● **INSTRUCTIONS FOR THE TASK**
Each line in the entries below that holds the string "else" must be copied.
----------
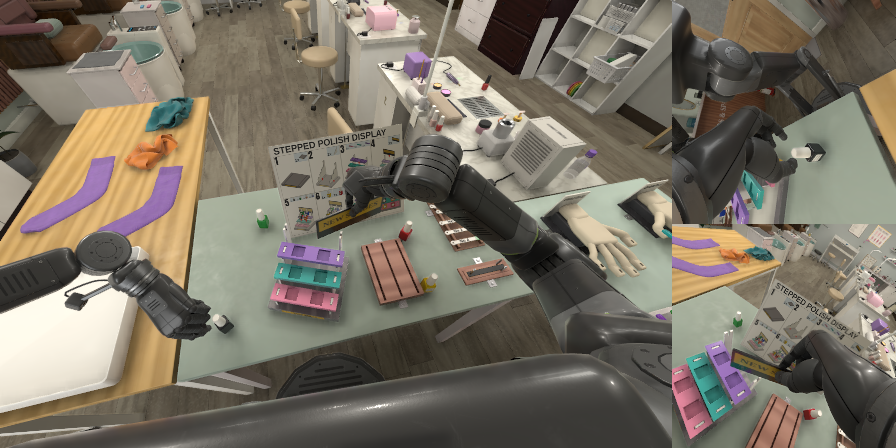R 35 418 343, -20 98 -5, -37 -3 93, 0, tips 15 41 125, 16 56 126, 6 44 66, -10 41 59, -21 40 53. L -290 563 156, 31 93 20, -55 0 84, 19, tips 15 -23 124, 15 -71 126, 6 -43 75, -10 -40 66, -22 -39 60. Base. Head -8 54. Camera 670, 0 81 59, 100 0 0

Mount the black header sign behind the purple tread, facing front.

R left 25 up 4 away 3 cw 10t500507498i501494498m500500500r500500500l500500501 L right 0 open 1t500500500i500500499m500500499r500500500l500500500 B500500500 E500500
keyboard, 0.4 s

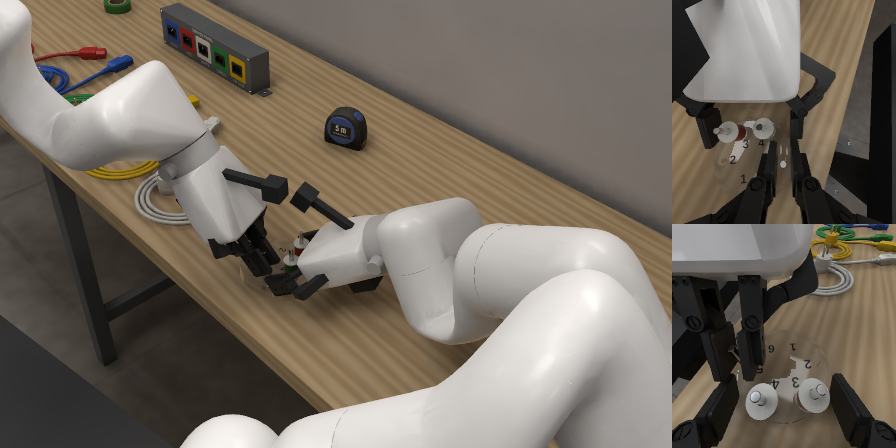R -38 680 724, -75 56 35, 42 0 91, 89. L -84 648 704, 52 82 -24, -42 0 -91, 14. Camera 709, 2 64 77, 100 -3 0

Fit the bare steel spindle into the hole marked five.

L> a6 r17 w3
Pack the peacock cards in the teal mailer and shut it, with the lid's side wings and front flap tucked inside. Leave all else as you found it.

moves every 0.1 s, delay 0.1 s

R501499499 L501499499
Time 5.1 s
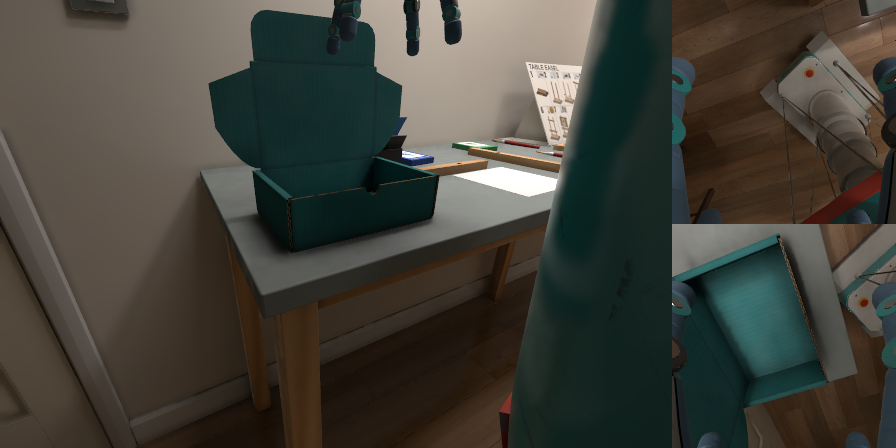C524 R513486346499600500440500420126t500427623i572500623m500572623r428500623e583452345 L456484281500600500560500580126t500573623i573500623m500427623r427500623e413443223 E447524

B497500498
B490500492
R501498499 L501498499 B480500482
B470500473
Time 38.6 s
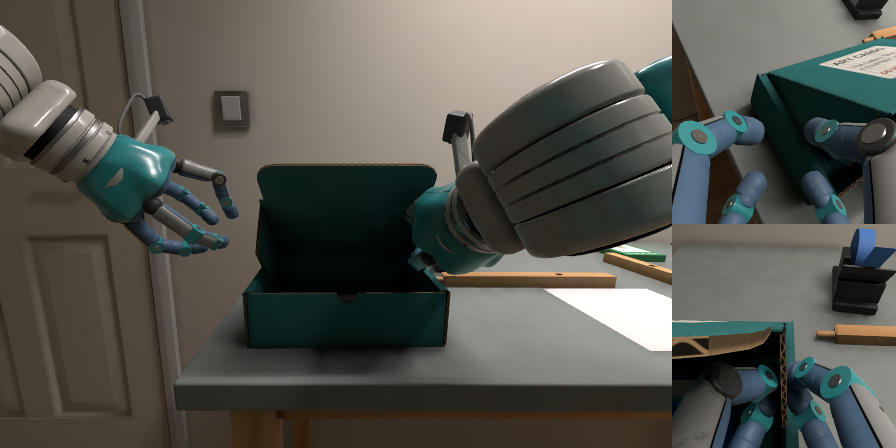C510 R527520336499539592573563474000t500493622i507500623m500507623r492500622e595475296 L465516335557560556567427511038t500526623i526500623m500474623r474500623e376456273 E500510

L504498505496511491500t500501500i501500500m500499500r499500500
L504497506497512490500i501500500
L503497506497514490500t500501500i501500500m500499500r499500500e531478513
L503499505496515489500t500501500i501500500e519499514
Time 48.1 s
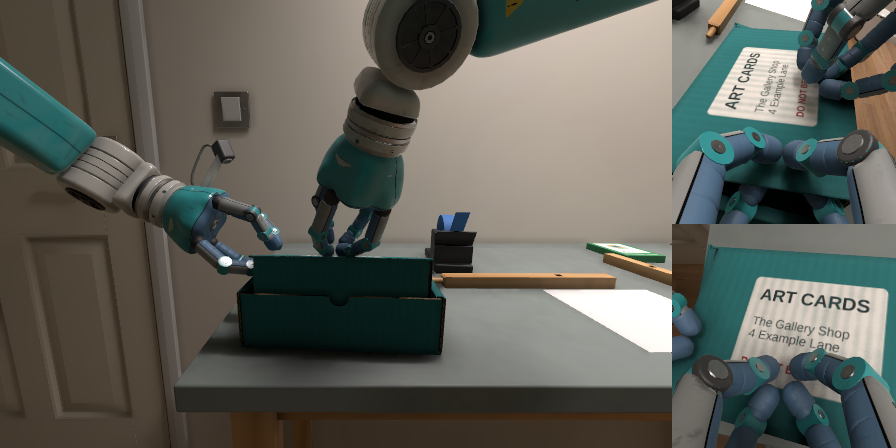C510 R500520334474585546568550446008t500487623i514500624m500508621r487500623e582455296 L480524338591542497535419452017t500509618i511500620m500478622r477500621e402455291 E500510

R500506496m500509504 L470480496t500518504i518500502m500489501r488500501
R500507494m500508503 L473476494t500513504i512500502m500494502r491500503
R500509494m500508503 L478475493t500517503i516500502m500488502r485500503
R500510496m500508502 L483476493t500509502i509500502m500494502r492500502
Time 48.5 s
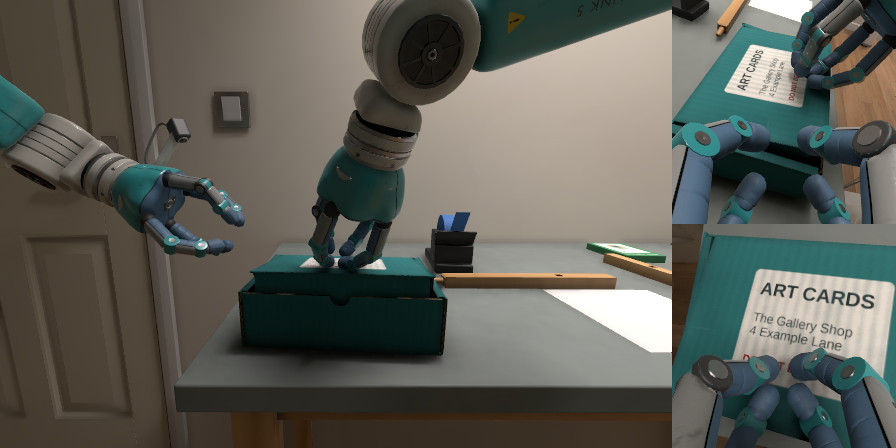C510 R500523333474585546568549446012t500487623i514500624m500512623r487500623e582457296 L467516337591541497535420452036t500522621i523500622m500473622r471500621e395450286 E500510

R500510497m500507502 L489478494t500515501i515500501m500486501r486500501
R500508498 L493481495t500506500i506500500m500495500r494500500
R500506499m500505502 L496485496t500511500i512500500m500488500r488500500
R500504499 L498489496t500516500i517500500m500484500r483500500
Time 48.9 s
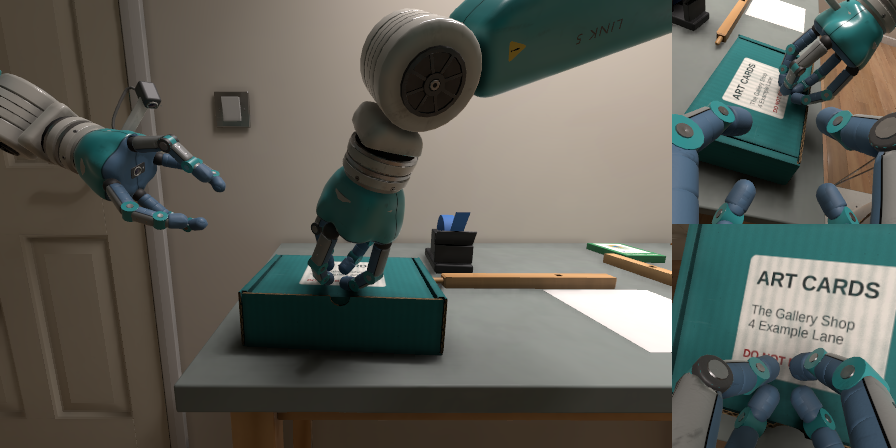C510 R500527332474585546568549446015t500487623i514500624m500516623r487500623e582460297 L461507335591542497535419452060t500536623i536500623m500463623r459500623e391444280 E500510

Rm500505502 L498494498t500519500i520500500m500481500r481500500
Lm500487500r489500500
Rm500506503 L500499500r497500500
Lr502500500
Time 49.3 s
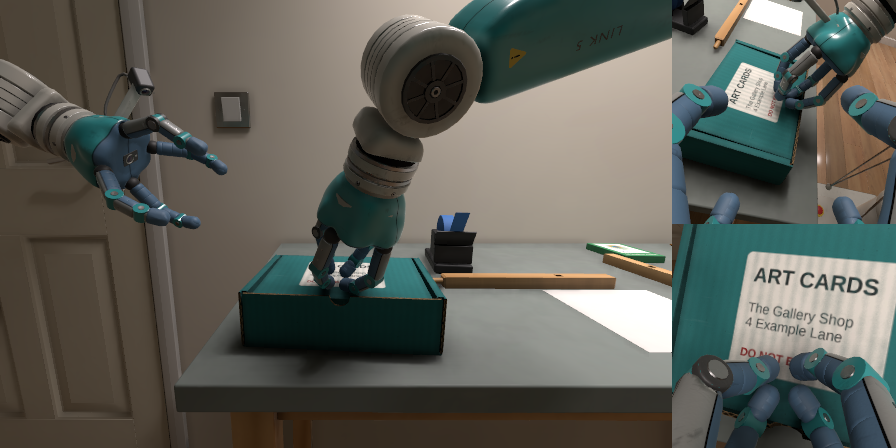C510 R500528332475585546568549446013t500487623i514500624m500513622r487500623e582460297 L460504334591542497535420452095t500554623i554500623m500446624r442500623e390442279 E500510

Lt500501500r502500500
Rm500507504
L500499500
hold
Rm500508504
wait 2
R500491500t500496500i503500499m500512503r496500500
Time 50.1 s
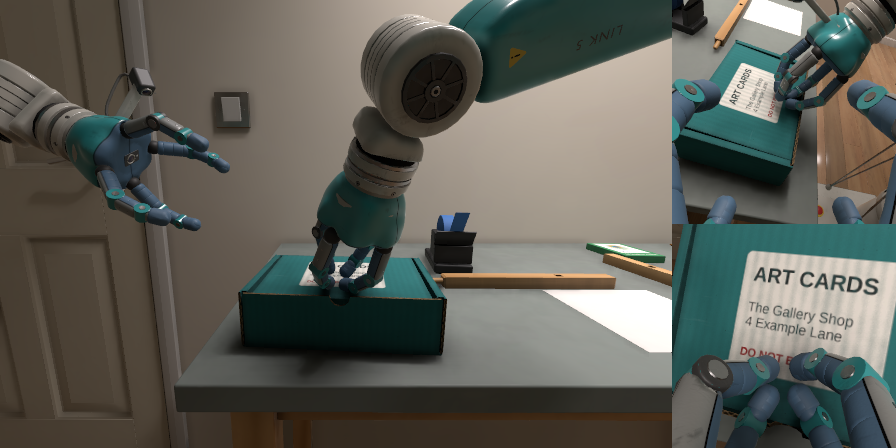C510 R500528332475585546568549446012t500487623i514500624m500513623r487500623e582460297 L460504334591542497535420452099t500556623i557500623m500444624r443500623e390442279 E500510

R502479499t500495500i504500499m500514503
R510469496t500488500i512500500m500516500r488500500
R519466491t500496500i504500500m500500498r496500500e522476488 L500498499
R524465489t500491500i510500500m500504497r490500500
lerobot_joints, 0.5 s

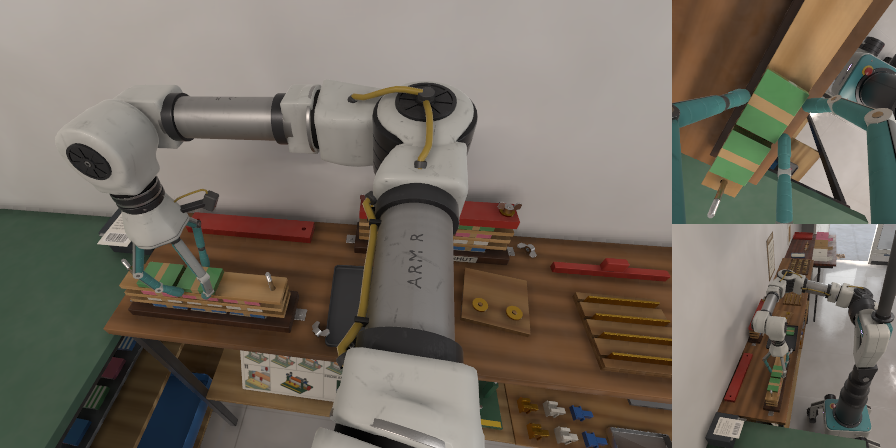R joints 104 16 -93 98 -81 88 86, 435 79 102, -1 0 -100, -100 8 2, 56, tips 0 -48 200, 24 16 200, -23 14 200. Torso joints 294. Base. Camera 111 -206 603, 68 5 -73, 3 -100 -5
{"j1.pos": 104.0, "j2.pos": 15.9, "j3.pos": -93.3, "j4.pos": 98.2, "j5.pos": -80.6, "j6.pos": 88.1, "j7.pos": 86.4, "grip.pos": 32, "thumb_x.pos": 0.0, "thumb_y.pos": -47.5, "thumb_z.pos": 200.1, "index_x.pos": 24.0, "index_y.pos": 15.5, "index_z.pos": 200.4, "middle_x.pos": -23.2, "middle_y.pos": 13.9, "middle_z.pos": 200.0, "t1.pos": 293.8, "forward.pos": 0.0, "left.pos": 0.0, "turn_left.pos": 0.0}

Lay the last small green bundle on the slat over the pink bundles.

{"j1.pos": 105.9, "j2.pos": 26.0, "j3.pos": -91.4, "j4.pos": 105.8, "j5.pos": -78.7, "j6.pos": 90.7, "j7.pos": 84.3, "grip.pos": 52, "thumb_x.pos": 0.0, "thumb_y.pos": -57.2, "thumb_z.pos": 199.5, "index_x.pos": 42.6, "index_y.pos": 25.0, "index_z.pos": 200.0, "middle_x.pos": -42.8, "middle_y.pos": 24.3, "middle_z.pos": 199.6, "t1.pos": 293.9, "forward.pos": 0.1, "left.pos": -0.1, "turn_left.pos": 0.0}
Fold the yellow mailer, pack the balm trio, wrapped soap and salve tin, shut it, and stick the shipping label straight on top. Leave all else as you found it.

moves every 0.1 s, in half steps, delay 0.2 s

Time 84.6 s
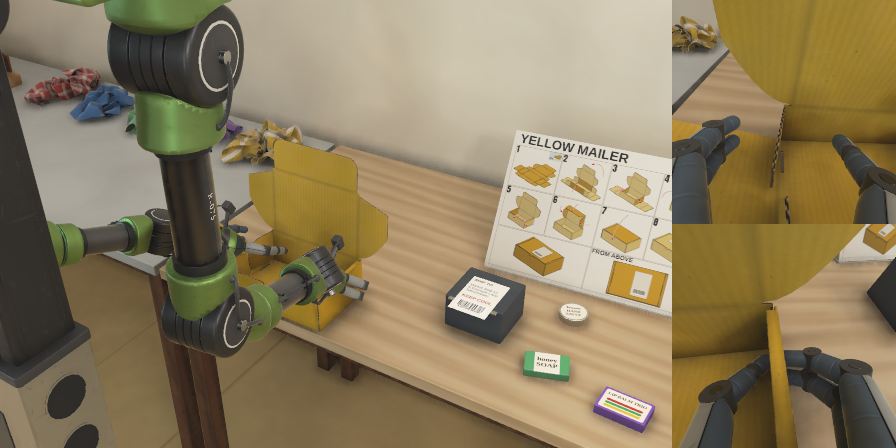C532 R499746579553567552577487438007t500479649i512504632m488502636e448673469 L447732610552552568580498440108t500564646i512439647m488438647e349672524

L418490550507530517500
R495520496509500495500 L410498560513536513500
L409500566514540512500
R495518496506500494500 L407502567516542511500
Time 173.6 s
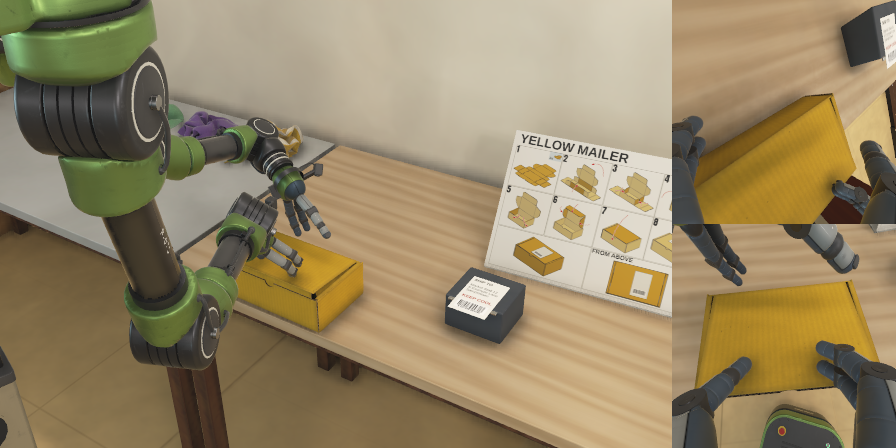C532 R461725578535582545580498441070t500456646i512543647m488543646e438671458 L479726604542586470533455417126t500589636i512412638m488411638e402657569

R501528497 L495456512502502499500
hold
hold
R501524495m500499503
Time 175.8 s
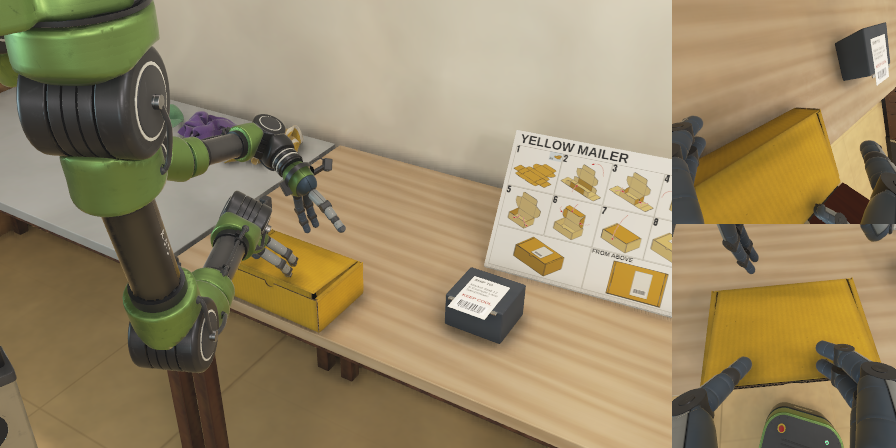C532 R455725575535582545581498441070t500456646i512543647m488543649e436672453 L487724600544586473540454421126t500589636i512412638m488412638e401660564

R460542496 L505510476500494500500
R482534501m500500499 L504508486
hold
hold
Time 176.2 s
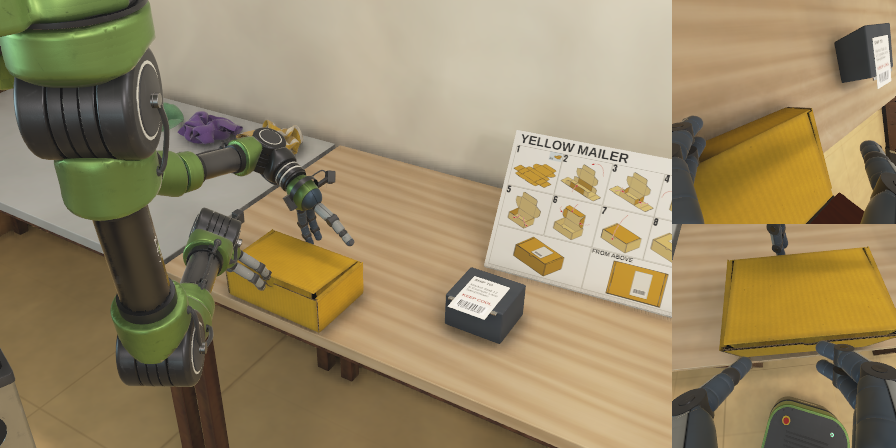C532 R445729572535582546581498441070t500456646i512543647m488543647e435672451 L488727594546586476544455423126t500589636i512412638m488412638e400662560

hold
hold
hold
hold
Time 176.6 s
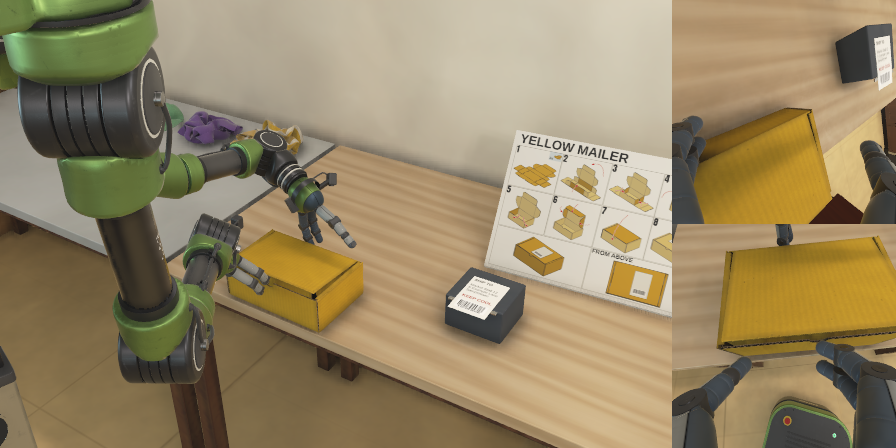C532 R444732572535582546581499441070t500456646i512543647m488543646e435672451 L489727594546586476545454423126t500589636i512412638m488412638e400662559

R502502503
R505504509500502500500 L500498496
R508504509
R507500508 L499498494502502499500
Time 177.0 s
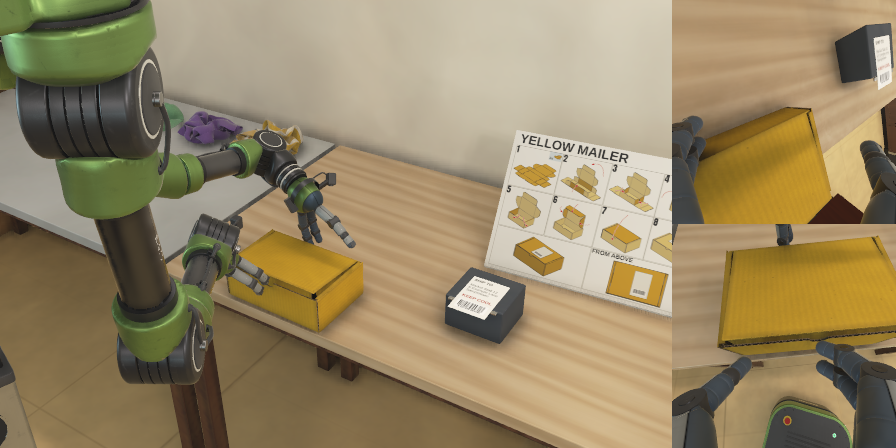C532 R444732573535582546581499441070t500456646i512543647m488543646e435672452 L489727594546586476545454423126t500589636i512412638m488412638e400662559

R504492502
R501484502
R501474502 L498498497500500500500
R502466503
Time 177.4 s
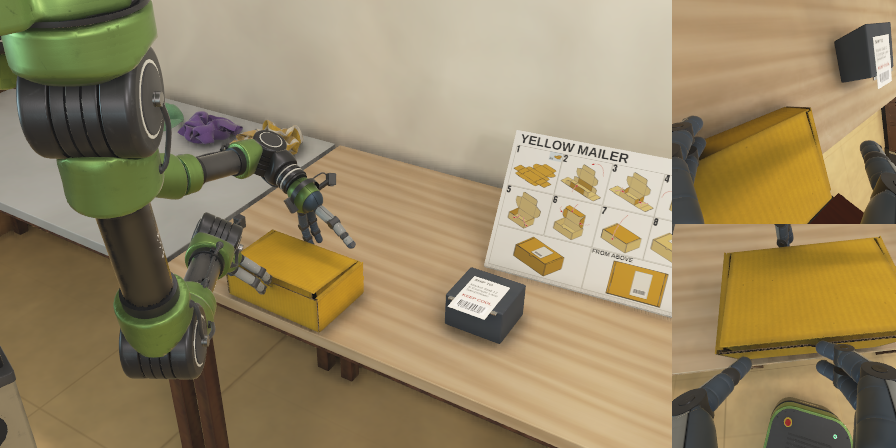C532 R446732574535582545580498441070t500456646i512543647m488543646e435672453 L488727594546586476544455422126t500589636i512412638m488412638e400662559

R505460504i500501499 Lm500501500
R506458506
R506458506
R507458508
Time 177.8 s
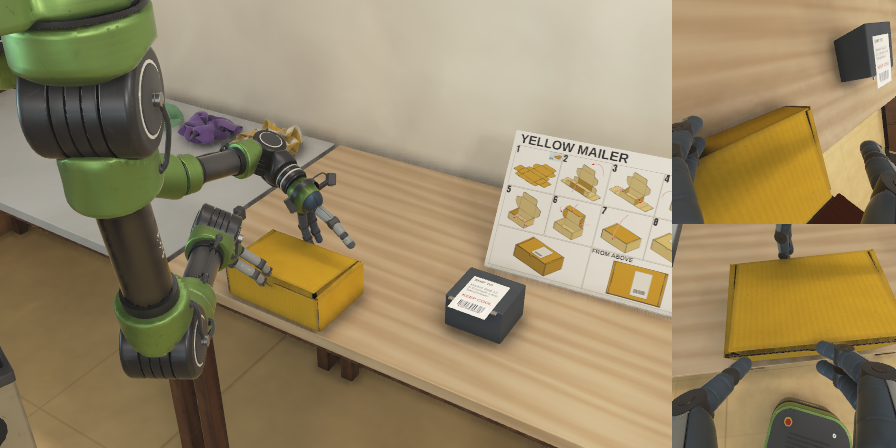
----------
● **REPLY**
Pack the peacock cards in the teal mailer and shut it, with the lid's side wings and front flap tucked inside. Leave all else as you found it.
Fold the yellow mailer, pack the balm trio, wrapped soap and salve tin, shut it, and stick the shipping label straight on top. Leave all else as you found it.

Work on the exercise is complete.